我正在寻找加速基于代理的模型的策略，该模型基于 Host 类的对象，该模型的指针存储在 Boost 多索引容器中。我使用 Shark 来确定绝大多数时间是由函数 calcSI() 消耗的：

在此处输入图像描述

函数 calcSI() 必须为 Host 类的每个实例计算某些概率，这些概率取决于 Host 类的其他实例的属性。（Host 大约有 10,000-50,000 个实例，每个主机运行这些计算大约 25,600 次。）

如果我正确解释配置文件，则大部分时间都花在 calcSI() 转到 Host::isInfectedZ(int)，它只是对 InfectionMap 类型的 Boost unordered_multimap 中的某些实例进行计数：

struct Infection {
public:
  explicit Infection( double it, double rt ) : infT( it ), recT( rt ) {}
  double infT;
  double recT;
};
typedef boost::unordered_multimap< int, Infection > InfectionMap;

Host 的所有成员都包含 InfectionMap 运输，并且 Host::isInfectedZ(int) 只是计算 Infections 的数量与特定 int 键关联：

int Host::isInfectedZ( int z ) const {
  return carriage.count( z );
}

我无法找到有关 Boost 无序多重映射的 count 函数的成本的信息。我是否应该通过向 Host 添加一个单独的二维数组来跟踪每个键的实例数量（即与每个 相关的 Infections 数量）来增加开销>int)？
我想知道对 Boost 多索引进行更大规模的结构性改革（例如消除一两个不太需要的复合关键索引）是否会更有帮助。多索引的后台维护不会出现在分析器中，这（也许是愚蠢的）让我担心它可能很大。我在多重索引中有 8 个索引，其中大多数是ordered_non_unique。
是否有其他我应该关注但可能不会出现在探查器中的事情，或者我是否遗漏了探查器中的主要结果？

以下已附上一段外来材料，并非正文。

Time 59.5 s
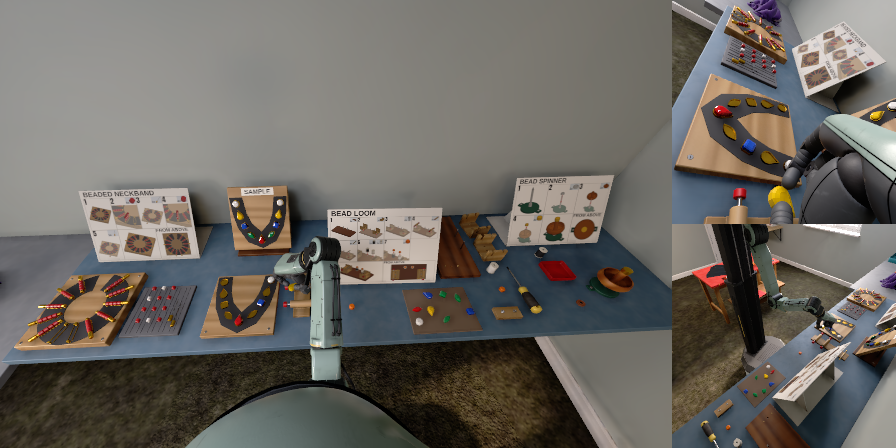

不幸的是，calcSI() 的并行化和多线程不是选项。

更新：了解 InfectionMap 运输 很少有超过 10 对且通常小于 5 对可能会有所帮助。

更新 2： 我尝试了上面 #1 中提出的策略，为每个 Host 提供一个数组 intcarriageSummary[ INIT_NUM_STYPES ]，该数组由z 的可能值（对于大多数模拟，可能的值小于 10 个）。每个条目的值跟踪对carriage所做的更改。 Host::isInfectedZ( int z ) 函数现在显示为：

int Host::isInfectedZ( int z ) const {
  //return carriage.count( z );
  return carriageSummary[ z ];
}

And the time dedicated to this function appears to have dropped substantially--I can't do an exact comparison right now: enter image description here

Obviously, using an array is kind of bulky but okay for small ranges of z. Would some other container (i.e., not an unordered_map) be more efficient for larger ranges?

也希望获得有关更改多索引的任何反馈。

原文

I'm looking for strategies to speed up an agent-based model that's based on objects of class Host, pointers to which are stored in a Boost multi-index container. I've used Shark to determine that the vast majority of the time is consumed by a function calcSI():

enter image description here

Function calcSI() has to compute for every instance of class Host certain probabilities that depend on attributes of other instances of class Host. (There are approximately 10,000-50,000 instances of Host, and these calculations are run for each host approximately 25,600 times.)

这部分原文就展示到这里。